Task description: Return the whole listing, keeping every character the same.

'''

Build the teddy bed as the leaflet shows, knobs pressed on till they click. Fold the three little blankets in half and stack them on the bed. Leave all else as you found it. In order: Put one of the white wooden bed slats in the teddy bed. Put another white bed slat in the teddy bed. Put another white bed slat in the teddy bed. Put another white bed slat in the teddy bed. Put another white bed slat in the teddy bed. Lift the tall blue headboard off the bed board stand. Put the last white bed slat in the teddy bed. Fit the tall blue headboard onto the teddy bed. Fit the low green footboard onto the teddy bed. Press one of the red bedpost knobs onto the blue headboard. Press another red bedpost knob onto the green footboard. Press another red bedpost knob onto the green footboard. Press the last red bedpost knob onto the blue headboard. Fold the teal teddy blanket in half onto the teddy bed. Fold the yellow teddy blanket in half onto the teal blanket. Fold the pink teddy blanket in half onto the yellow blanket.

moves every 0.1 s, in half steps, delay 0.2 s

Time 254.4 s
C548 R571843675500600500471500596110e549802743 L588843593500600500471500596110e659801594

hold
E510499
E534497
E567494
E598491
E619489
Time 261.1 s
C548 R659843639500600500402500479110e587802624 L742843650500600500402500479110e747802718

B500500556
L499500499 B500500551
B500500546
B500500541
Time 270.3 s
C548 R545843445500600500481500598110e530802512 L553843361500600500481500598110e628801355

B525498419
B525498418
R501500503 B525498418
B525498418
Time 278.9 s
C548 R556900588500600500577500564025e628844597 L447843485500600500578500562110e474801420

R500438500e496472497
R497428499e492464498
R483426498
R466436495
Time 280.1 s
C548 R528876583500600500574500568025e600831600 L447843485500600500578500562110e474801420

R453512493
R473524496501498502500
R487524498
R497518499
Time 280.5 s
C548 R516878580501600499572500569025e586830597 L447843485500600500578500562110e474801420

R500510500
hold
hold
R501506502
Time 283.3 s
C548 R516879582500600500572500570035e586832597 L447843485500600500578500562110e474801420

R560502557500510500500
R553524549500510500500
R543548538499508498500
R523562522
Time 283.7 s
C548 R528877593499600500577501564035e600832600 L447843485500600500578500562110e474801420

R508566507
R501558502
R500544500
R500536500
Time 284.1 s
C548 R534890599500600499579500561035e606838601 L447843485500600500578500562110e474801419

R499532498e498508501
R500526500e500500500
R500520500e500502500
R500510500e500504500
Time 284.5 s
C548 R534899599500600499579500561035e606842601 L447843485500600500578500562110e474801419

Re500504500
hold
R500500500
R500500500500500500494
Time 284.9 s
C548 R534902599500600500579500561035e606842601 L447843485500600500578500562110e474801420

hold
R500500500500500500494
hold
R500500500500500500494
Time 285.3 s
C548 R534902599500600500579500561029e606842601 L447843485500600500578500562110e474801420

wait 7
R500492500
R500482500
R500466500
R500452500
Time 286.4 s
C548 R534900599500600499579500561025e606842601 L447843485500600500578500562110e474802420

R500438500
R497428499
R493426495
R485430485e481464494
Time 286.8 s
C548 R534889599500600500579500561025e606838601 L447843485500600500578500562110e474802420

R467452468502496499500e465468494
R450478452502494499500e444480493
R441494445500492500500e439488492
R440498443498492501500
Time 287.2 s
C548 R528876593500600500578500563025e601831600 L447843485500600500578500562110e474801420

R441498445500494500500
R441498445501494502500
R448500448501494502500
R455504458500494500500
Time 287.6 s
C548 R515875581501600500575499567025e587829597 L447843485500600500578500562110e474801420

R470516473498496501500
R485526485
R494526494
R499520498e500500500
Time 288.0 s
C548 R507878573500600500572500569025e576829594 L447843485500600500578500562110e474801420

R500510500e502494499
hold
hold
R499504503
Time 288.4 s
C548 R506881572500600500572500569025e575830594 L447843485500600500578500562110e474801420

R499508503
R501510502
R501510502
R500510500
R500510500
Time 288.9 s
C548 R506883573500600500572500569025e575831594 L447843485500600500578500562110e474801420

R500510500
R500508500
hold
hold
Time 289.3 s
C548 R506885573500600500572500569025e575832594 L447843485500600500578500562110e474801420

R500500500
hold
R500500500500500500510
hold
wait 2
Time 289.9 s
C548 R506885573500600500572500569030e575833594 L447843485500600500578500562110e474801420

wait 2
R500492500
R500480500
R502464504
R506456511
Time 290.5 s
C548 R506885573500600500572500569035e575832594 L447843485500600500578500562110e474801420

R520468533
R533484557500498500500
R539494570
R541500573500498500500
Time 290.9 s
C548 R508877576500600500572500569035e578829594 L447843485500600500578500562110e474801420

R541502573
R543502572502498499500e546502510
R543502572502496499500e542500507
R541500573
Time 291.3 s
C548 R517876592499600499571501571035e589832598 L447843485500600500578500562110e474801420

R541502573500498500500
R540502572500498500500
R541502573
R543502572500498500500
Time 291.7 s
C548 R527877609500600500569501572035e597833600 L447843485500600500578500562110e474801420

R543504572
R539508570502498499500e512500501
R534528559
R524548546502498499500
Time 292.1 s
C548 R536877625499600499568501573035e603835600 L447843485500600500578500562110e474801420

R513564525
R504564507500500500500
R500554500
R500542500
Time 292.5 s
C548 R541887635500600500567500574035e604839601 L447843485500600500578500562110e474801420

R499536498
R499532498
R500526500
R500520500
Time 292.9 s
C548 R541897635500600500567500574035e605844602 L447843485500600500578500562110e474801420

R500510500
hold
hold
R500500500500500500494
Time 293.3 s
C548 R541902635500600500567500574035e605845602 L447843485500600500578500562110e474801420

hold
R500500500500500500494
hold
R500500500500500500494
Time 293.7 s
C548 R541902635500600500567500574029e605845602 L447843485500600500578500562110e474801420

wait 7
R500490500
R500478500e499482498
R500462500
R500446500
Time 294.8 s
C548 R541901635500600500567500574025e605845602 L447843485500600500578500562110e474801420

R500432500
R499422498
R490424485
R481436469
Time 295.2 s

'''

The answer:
Build the teddy bed as the leaflet shows, knobs pressed on till they click. Fold the three little blankets in half and stack them on the bed. Leave all else as you found it. In order: Put one of the white wooden bed slats in the teddy bed. Put another white bed slat in the teddy bed. Put another white bed slat in the teddy bed. Put another white bed slat in the teddy bed. Put another white bed slat in the teddy bed. Lift the tall blue headboard off the bed board stand. Put the last white bed slat in the teddy bed. Fit the tall blue headboard onto the teddy bed. Fit the low green footboard onto the teddy bed. Press one of the red bedpost knobs onto the blue headboard. Press another red bedpost knob onto the green footboard. Press another red bedpost knob onto the green footboard. Press the last red bedpost knob onto the blue headboard. Fold the teal teddy blanket in half onto the teddy bed. Fold the yellow teddy blanket in half onto the teal blanket. Fold the pink teddy blanket in half onto the yellow blanket.

moves every 0.1 s, in half steps, delay 0.2 s

Time 254.4 s
C548 R571843675500600500471500596110e549802743 L588843593500600500471500596110e659801594

hold
E510499
E534497
E567494
E598491
E619489
Time 261.1 s
C548 R659843639500600500402500479110e587802624 L742843650500600500402500479110e747802718

B500500556
L499500499 B500500551
B500500546
B500500541
Time 270.3 s
C548 R545843445500600500481500598110e530802512 L553843361500600500481500598110e628801355

B525498419
B525498418
R501500503 B525498418
B525498418
Time 278.9 s
C548 R556900588500600500577500564025e628844597 L447843485500600500578500562110e474801420

R500438500e496472497
R497428499e492464498
R483426498
R466436495
Time 280.1 s
C548 R528876583500600500574500568025e600831600 L447843485500600500578500562110e474801420

R453512493
R473524496501498502500
R487524498
R497518499
Time 280.5 s
C548 R516878580501600499572500569025e586830597 L447843485500600500578500562110e474801420

R500510500
hold
hold
R501506502
Time 283.3 s
C548 R516879582500600500572500570035e586832597 L447843485500600500578500562110e474801420

R560502557500510500500
R553524549500510500500
R543548538499508498500
R523562522
Time 283.7 s
C548 R528877593499600500577501564035e600832600 L447843485500600500578500562110e474801420

R508566507
R501558502
R500544500
R500536500
Time 284.1 s
C548 R534890599500600499579500561035e606838601 L447843485500600500578500562110e474801419

R499532498e498508501
R500526500e500500500
R500520500e500502500
R500510500e500504500
Time 284.5 s
C548 R534899599500600499579500561035e606842601 L447843485500600500578500562110e474801419

Re500504500
hold
R500500500
R500500500500500500494
Time 284.9 s
C548 R534902599500600500579500561035e606842601 L447843485500600500578500562110e474801420

hold
R500500500500500500494
hold
R500500500500500500494
Time 285.3 s
C548 R534902599500600500579500561029e606842601 L447843485500600500578500562110e474801420

wait 7
R500492500
R500482500
R500466500
R500452500
Time 286.4 s
C548 R534900599500600499579500561025e606842601 L447843485500600500578500562110e474802420

R500438500
R497428499
R493426495
R485430485e481464494
Time 286.8 s
C548 R534889599500600500579500561025e606838601 L447843485500600500578500562110e474802420

R467452468502496499500e465468494
R450478452502494499500e444480493
R441494445500492500500e439488492
R440498443498492501500
Time 287.2 s
C548 R528876593500600500578500563025e601831600 L447843485500600500578500562110e474801420

R441498445500494500500
R441498445501494502500
R448500448501494502500
R455504458500494500500
Time 287.6 s
C548 R515875581501600500575499567025e587829597 L447843485500600500578500562110e474801420

R470516473498496501500
R485526485
R494526494
R499520498e500500500
Time 288.0 s
C548 R507878573500600500572500569025e576829594 L447843485500600500578500562110e474801420

R500510500e502494499
hold
hold
R499504503
Time 288.4 s
C548 R506881572500600500572500569025e575830594 L447843485500600500578500562110e474801420

R499508503
R501510502
R501510502
R500510500
R500510500
Time 288.9 s
C548 R506883573500600500572500569025e575831594 L447843485500600500578500562110e474801420

R500510500
R500508500
hold
hold
Time 289.3 s
C548 R506885573500600500572500569025e575832594 L447843485500600500578500562110e474801420

R500500500
hold
R500500500500500500510
hold
wait 2
Time 289.9 s
C548 R506885573500600500572500569030e575833594 L447843485500600500578500562110e474801420

wait 2
R500492500
R500480500
R502464504
R506456511
Time 290.5 s
C548 R506885573500600500572500569035e575832594 L447843485500600500578500562110e474801420

R520468533
R533484557500498500500
R539494570
R541500573500498500500
Time 290.9 s
C548 R508877576500600500572500569035e578829594 L447843485500600500578500562110e474801420

R541502573
R543502572502498499500e546502510
R543502572502496499500e542500507
R541500573
Time 291.3 s
C548 R517876592499600499571501571035e589832598 L447843485500600500578500562110e474801420

R541502573500498500500
R540502572500498500500
R541502573
R543502572500498500500
Time 291.7 s
C548 R527877609500600500569501572035e597833600 L447843485500600500578500562110e474801420

R543504572
R539508570502498499500e512500501
R534528559
R524548546502498499500
Time 292.1 s
C548 R536877625499600499568501573035e603835600 L447843485500600500578500562110e474801420

R513564525
R504564507500500500500
R500554500
R500542500
Time 292.5 s
C548 R541887635500600500567500574035e604839601 L447843485500600500578500562110e474801420

R499536498
R499532498
R500526500
R500520500
Time 292.9 s
C548 R541897635500600500567500574035e605844602 L447843485500600500578500562110e474801420

R500510500
hold
hold
R500500500500500500494
Time 293.3 s
C548 R541902635500600500567500574035e605845602 L447843485500600500578500562110e474801420

hold
R500500500500500500494
hold
R500500500500500500494
Time 293.7 s
C548 R541902635500600500567500574029e605845602 L447843485500600500578500562110e474801420

wait 7
R500490500
R500478500e499482498
R500462500
R500446500
Time 294.8 s
C548 R541901635500600500567500574025e605845602 L447843485500600500578500562110e474801420

R500432500
R499422498
R490424485
R481436469
Time 295.2 s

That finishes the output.